Vittorio tapped his baton. The violinists looked up. “May we go from here again please?” he said, flipping the huge pages of the score back to the opening measures.
“Alba, let’s keep the resonance of the first time you played it.”
He turned back to the orchestra before he registered her expression. He’d never given her a correction like that, especially not in front of all the others. The orchestra were also recent graduates from the academy in Paris.

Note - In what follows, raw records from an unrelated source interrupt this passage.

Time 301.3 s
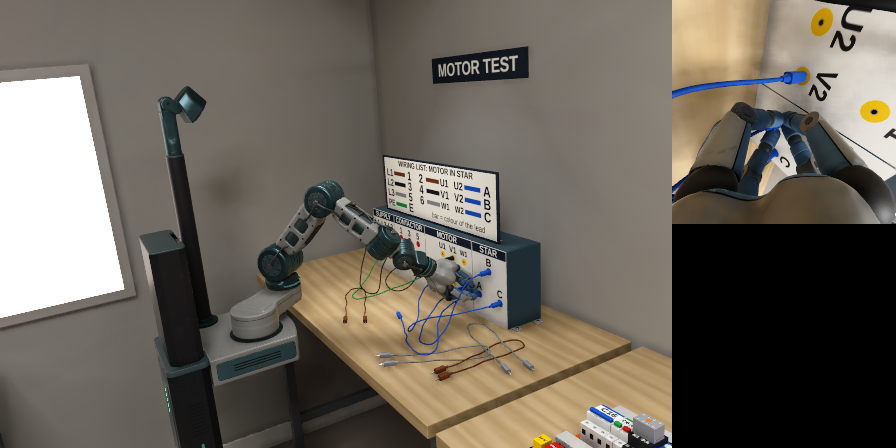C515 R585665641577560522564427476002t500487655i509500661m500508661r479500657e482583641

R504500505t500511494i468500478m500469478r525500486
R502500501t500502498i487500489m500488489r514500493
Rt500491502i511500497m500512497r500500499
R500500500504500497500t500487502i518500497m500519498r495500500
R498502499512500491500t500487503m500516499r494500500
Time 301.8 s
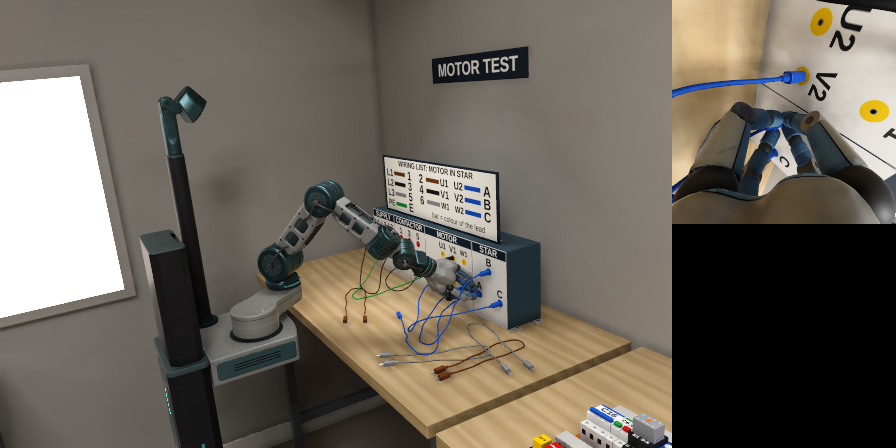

The fact that he and Alba were a couple was not lost on them, especially the first violinist who took it upon himself to comment on the first whiff of the lovers’ tiffs at any chance he could.
Vittorio lifted his baton, as he swung down the orchestra’s brass burst with the opening melody of Tchaikovsky’s Piano Concerto no. 1. The strings replied. Vittorio’s arms swung in large circular motions. Then a silence. Alba watched his upbeat and then her piano percussed the opening chords, sweeping up the keyboard, as the orchestra and piano swelled together.
Vittorio threw his hands down. The musicians fell silent.
“We can’t go over this again, Alba, there’s no time!”
She took her hands off the keys.
“Back in twenty minutes everyone—is that okay, Pierre?” Vittorio called out to the stage manager seated in the wings.